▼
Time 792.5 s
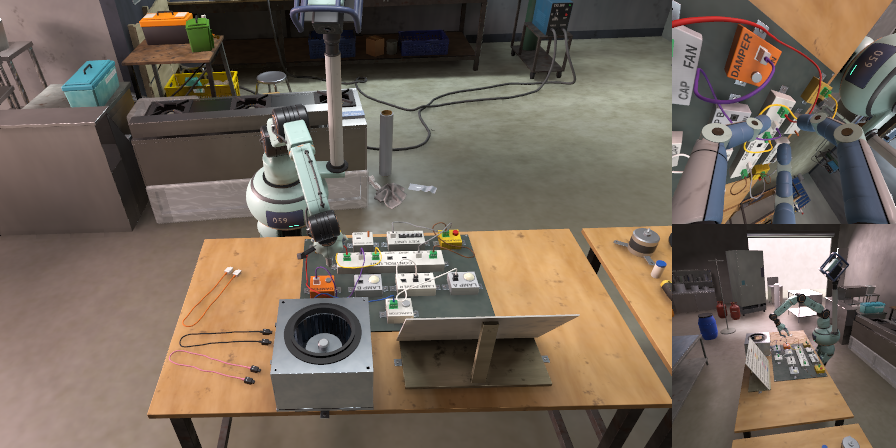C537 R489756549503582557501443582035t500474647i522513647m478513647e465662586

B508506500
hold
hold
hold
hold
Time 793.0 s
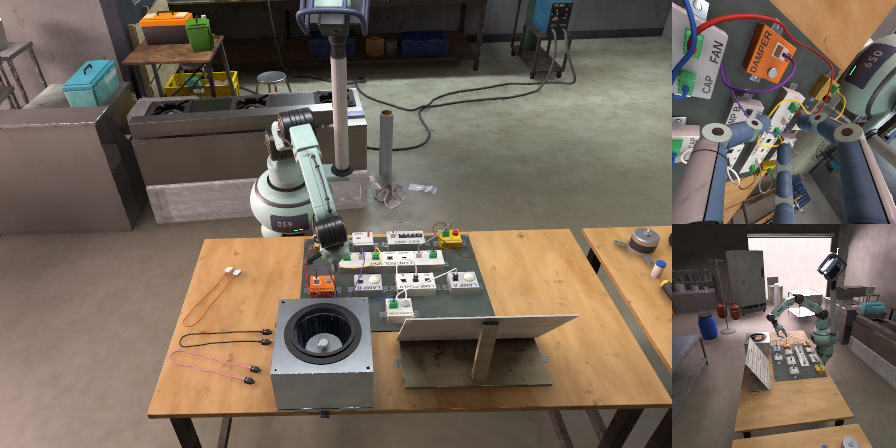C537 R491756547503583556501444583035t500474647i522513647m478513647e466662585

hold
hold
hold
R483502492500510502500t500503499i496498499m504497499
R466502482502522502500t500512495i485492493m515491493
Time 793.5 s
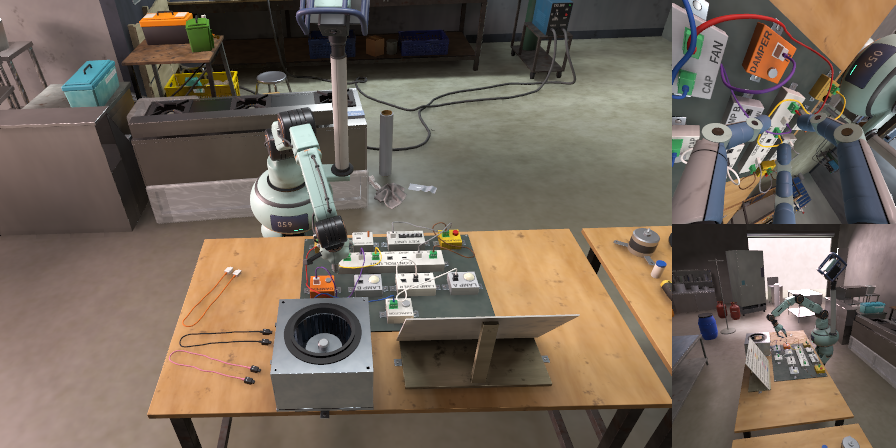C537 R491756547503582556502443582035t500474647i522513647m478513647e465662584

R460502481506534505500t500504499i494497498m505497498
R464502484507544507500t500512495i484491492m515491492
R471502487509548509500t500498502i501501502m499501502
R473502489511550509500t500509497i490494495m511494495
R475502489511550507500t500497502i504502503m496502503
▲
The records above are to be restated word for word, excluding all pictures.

Time 792.5 s
C537 R489756549503582557501443582035t500474647i522513647m478513647e465662586

B508506500
hold
hold
hold
hold
Time 793.0 s
C537 R491756547503583556501444583035t500474647i522513647m478513647e466662585

hold
hold
hold
R483502492500510502500t500503499i496498499m504497499
R466502482502522502500t500512495i485492493m515491493
Time 793.5 s
C537 R491756547503582556502443582035t500474647i522513647m478513647e465662584

R460502481506534505500t500504499i494497498m505497498
R464502484507544507500t500512495i484491492m515491492
R471502487509548509500t500498502i501501502m499501502
R473502489511550509500t500509497i490494495m511494495
R475502489511550507500t500497502i504502503m496502503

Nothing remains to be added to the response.